Best reported Q_i values at single-photon power and 20 mK: High-resistivity silicon substrate (>10 kΩ-cm): Q_i = 2-5 × 10^6. Sapphire (C-plane, EFG-grown): Q_i = 5-10 × 10^6. Niobium on sapphire: Q_i = 1-5 × 10^6 (limited by Nb surface oxide). Aluminum on silicon (transmon typical): Q_i = 0.5-3 × 10^6. Tantalum on sapphire (recent breakthrough): Q_i = 5-30 × 10^6 (reduced TLS density at the metal-substrate interface). TiN on silicon: Q_i = 1-10 × 10^6. These Q_i values translate directly to qubit T1 limits: T1_max = Q_i / (2*pi*f) = Q_i/(2*pi*5e9). For Q_i = 10^6 at 5 GHz: T1_max = 32 μs. For Q_i = 10^7: T1_max = 320 μs. This explains why materials research is critical for pushing qubit coherence beyond current limits of ~100-300 μs.

Common Questions

Frequently Asked Questions

Why is single-photon measurement power important?

Superconducting qubits operate at the single-photon energy level (E = hf ≈ 3.3 × 10^-24 J at 5 GHz). Dielectric loss at this power level is dominated by unsaturated TLS defects that strongly absorb single photons. At higher power levels (>1000 photons), TLS saturate and the apparent loss decreases by 2-10×, giving a misleadingly optimistic Q_i. Many early qubit loss studies reported high-power Q values that did not predict actual qubit T1 times. Modern loss characterization always reports Q_i at the single-photon level, which directly predicts qubit performance.

What materials should be avoided in qubit circuits?

Amorphous materials with high TLS density are the worst offenders: SiO2 (tan delta ≈ 10^-3): avoid as substrate, interlayer dielectric, or anywhere near the qubit. Si3N4 (tan delta ≈ 10^-4): acceptable for some applications but not in high-field regions. SiNx (PECVD): highly variable, generally 10^-3 to 10^-4, avoid. Photoresist residues: must be completely removed; Even sub-monolayer residues contribute measurable loss. Native metal oxides (AlOx, NbOx): unavoidable on exposed surfaces but minimized through in-situ processing, surface treatments (HF dip for Si, buffered oxide etch for metals), and encapsulation. Best materials: crystalline substrates (silicon, sapphire), and epitaxial or columnar-growth metal films (Al, Ta, Nb, TiN) with minimal grain boundary and interface oxide.
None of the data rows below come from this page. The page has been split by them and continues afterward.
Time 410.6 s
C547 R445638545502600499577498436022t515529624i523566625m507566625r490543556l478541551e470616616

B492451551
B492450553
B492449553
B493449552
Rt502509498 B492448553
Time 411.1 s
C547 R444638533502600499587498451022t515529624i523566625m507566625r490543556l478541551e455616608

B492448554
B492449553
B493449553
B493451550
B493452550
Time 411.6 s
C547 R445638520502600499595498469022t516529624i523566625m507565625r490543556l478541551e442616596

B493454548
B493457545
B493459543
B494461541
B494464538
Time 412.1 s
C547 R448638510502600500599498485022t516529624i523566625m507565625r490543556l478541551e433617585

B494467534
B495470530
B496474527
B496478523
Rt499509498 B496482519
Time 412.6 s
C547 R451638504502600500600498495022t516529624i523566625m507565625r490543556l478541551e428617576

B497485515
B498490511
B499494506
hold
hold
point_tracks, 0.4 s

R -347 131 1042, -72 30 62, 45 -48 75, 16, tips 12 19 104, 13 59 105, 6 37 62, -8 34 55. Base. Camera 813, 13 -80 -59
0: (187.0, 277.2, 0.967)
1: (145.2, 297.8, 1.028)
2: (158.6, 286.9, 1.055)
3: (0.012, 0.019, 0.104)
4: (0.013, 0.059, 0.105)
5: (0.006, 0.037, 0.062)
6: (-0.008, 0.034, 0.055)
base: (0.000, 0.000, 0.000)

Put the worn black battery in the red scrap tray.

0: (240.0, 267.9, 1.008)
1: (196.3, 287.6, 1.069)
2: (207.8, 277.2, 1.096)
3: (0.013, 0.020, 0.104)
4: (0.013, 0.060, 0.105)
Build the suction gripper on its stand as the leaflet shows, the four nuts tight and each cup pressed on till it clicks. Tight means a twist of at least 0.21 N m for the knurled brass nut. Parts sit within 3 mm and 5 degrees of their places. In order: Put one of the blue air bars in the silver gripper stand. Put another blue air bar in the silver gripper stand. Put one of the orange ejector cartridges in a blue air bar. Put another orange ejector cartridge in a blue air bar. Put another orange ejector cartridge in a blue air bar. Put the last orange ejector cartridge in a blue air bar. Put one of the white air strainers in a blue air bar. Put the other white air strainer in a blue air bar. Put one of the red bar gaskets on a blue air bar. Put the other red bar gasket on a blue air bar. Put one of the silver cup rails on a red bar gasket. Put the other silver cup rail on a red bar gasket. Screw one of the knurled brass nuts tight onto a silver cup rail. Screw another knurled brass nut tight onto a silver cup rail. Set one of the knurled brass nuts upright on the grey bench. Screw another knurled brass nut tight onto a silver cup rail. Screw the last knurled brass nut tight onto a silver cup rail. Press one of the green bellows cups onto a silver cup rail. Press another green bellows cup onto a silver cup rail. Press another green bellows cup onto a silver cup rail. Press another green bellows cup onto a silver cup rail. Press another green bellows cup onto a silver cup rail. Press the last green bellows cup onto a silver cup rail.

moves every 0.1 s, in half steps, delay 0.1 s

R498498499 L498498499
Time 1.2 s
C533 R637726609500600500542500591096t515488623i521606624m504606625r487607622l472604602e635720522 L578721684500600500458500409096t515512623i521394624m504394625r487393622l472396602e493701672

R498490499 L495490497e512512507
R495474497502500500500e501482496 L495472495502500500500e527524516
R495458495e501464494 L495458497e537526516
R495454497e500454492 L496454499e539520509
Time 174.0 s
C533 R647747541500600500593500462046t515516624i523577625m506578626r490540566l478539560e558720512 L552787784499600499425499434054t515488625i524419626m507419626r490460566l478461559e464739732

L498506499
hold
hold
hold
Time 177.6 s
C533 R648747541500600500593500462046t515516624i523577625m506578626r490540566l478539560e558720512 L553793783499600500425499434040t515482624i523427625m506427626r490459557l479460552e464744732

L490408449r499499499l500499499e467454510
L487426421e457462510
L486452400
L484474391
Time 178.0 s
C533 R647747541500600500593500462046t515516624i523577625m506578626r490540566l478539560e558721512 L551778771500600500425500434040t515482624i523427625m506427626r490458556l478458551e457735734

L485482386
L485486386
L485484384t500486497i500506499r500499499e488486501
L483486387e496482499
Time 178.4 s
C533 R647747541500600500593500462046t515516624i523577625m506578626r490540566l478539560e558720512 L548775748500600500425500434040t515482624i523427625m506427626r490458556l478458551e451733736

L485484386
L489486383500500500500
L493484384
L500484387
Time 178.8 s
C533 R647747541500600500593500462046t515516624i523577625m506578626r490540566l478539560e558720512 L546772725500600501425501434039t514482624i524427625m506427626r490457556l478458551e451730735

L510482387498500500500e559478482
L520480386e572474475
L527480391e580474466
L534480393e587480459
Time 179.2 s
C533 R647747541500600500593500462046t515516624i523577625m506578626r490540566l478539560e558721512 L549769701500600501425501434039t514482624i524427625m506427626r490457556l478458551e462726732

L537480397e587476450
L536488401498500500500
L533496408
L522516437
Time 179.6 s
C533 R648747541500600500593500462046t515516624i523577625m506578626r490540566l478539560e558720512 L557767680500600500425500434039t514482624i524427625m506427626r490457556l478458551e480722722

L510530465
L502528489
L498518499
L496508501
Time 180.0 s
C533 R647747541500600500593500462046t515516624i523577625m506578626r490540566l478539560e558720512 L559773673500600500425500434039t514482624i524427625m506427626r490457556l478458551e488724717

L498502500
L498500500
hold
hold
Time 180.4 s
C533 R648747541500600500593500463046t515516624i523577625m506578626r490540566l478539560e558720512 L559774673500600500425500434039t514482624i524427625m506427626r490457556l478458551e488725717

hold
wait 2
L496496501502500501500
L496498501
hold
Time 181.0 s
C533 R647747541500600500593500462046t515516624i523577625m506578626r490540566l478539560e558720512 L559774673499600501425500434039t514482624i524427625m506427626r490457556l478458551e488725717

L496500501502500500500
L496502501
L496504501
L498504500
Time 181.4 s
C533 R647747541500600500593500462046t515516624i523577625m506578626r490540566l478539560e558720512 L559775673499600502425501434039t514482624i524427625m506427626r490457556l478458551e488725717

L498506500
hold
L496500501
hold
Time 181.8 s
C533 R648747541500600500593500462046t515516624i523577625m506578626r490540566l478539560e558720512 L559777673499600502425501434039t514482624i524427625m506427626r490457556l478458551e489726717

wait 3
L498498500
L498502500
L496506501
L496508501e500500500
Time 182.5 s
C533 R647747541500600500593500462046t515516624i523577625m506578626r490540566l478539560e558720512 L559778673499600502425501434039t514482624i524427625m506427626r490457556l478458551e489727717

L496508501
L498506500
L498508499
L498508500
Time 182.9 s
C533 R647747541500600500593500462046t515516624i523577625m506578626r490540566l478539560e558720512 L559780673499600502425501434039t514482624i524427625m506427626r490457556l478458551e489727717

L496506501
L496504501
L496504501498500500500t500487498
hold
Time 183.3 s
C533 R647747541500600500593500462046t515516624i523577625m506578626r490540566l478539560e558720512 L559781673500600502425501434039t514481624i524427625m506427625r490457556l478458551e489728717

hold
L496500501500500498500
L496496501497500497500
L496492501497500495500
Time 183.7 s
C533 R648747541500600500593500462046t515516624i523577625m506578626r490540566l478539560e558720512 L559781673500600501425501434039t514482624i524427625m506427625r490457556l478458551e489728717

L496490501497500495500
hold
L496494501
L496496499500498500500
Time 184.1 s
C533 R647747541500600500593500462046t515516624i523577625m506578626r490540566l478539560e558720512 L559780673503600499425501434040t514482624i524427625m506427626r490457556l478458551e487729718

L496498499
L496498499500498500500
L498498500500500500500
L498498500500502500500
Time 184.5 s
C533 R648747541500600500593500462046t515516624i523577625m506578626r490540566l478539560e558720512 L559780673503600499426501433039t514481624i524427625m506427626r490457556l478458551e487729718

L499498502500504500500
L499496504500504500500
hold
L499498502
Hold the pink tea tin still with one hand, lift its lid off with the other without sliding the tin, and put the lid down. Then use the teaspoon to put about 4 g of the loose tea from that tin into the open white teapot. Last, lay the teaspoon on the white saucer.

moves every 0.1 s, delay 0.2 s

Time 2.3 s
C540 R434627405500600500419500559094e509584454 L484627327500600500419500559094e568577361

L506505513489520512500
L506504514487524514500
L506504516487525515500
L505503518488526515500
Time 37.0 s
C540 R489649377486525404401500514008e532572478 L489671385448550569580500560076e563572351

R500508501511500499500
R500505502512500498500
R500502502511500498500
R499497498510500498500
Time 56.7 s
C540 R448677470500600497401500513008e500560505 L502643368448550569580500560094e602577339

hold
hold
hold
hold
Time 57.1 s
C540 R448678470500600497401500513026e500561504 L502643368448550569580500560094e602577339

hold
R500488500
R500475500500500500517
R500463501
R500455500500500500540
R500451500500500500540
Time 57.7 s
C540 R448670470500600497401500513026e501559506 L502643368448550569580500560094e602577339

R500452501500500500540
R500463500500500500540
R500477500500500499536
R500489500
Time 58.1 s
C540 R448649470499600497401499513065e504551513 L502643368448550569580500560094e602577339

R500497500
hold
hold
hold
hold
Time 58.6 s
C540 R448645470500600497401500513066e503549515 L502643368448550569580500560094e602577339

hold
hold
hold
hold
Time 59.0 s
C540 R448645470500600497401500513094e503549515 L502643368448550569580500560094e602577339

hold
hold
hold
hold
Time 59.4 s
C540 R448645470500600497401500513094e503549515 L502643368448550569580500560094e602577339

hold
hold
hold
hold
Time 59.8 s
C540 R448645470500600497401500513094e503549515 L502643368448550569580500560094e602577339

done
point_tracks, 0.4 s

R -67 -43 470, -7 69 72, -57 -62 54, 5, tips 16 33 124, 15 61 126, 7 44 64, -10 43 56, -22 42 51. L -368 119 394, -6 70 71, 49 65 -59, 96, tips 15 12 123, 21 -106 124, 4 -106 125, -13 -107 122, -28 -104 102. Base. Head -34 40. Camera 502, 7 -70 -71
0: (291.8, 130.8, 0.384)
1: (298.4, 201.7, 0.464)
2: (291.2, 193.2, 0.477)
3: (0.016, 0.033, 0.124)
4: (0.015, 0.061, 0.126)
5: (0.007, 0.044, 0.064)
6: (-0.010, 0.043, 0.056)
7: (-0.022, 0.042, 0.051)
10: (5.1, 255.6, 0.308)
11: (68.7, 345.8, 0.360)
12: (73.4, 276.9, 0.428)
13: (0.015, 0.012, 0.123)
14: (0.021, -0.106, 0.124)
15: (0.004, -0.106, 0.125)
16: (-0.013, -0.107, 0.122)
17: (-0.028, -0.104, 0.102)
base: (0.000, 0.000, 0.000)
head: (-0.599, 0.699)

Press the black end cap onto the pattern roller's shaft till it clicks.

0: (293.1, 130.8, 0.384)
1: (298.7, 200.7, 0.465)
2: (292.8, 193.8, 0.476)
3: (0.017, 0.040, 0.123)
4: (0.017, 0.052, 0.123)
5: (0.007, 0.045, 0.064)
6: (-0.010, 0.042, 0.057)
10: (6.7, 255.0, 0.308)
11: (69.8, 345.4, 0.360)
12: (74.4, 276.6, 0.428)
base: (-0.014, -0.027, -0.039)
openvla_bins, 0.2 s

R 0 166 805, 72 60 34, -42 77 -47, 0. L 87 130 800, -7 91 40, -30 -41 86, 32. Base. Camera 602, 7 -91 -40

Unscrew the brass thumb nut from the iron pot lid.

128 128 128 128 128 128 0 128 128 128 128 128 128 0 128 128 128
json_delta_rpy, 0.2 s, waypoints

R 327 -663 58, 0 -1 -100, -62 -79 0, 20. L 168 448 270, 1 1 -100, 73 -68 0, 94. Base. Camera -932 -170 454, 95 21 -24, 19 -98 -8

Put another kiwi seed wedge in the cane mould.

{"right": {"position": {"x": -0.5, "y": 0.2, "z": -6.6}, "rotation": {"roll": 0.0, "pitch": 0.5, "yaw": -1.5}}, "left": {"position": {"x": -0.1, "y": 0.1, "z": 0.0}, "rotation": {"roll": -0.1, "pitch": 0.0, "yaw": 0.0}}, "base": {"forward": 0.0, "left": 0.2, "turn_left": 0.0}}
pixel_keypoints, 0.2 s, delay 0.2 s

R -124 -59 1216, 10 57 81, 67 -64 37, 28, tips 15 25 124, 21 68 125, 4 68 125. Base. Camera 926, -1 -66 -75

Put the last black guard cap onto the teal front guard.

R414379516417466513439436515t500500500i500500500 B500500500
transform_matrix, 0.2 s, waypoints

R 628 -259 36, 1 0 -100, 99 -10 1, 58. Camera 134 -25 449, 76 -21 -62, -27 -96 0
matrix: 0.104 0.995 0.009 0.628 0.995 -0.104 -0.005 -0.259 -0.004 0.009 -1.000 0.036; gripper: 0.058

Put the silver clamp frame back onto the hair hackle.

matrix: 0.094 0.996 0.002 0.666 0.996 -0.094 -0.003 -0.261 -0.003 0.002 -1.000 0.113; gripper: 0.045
How do I distinguish TLS loss from other loss mechanisms?

Three diagnostic signatures: (1) Power dependence: TLS loss decreases with increasing photon number (saturating behavior). Conductor loss and radiation loss are power-independent. (2) Temperature dependence: TLS loss is approximately constant below 100 mK and decreases above 100 mK as tanh(hf/2kT). Quasiparticle loss exhibits an exponential decrease below Tc. (3) Capacitive vs inductive participation: TLS loss primarily occurs in regions of high electric field (in dielectrics and at interfaces). Moving to lumped-element designs that minimize the electric field in lossy regions (parallel-plate capacitors with vacuum gap) can isolate the TLS contribution. By combining power and temperature sweeps: if the low-power low-temperature Q is limited and independent of temperature, TLS dominates. If Q improves exponentially with cooling, quasiparticle loss dominates.